Quando la Guerra dei Mondi scatenò il panico a Quito



Autore di bellissime cronache sull'affascinante mondo della radiofonia latinoamericana con il suo sito Patepluma, l'americano Don Moore ritorna su un argomento trattato nel 1992 con un articolo per Monitoring Times.

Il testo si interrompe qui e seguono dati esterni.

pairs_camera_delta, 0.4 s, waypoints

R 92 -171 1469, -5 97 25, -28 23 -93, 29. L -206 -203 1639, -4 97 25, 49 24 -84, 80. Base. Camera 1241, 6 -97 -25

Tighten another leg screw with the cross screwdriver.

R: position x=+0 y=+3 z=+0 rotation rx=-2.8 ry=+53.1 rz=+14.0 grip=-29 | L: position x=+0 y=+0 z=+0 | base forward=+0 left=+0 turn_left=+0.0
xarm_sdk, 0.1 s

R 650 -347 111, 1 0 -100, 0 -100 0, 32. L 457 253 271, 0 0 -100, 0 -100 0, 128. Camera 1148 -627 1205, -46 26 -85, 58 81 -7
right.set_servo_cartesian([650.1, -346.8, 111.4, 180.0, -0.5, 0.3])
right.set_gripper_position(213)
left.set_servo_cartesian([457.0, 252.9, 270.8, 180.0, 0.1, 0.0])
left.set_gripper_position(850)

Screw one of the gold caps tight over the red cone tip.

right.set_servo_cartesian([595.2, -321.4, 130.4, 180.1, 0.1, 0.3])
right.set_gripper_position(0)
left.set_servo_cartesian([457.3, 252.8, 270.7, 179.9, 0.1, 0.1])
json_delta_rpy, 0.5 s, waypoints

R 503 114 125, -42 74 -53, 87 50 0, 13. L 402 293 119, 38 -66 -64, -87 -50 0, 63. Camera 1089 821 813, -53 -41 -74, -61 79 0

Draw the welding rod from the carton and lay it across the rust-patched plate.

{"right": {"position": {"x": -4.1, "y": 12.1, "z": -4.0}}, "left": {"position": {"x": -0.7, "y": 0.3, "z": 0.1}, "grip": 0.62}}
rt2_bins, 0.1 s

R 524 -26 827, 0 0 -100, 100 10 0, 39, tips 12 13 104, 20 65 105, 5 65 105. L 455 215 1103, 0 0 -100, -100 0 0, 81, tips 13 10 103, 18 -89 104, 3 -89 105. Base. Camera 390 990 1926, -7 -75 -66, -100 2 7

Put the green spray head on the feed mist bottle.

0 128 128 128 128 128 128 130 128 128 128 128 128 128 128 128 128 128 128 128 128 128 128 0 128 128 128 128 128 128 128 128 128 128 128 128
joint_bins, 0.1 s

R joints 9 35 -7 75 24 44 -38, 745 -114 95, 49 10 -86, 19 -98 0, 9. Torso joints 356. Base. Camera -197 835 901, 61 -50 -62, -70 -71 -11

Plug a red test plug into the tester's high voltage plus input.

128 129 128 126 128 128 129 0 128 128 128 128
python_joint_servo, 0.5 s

Allora Don aveva raccontato la storia di Radio Quito, emittente ecuadoriana, che nel 1949 aveva messo in onda una edizione locale della celeberrima Guerra dei Mondi di Orson Welles. In realtà dietro quella ritrasmissione c'era uno sceneggiatore radiofonico cileno che aveva inscenato un analogo dramma a Santiago, nel 1944. A Quito la Guerra dei Mondi risultò talmente convincente che mezza capitale si riversò nelle strade. E quando il panico generale indusse i proprietari di Radio Quito a diffondere un messaggio di smentita, centinaia di persone, arrabbiatissime per essere state prese in giro, circondarono l'edificio del quotidiano El Comercio, editore dell'emittente, e gli diedero letteralmente fiamme, non prima di aver bloccato gli accessi per intrappolare i poveri giornalisti. Fu un vero inferno, che costrinse El Comercio a un costoso lavoro di restauro e provocò decine di arresti da parte dell'esercito, chiamato a intervenire.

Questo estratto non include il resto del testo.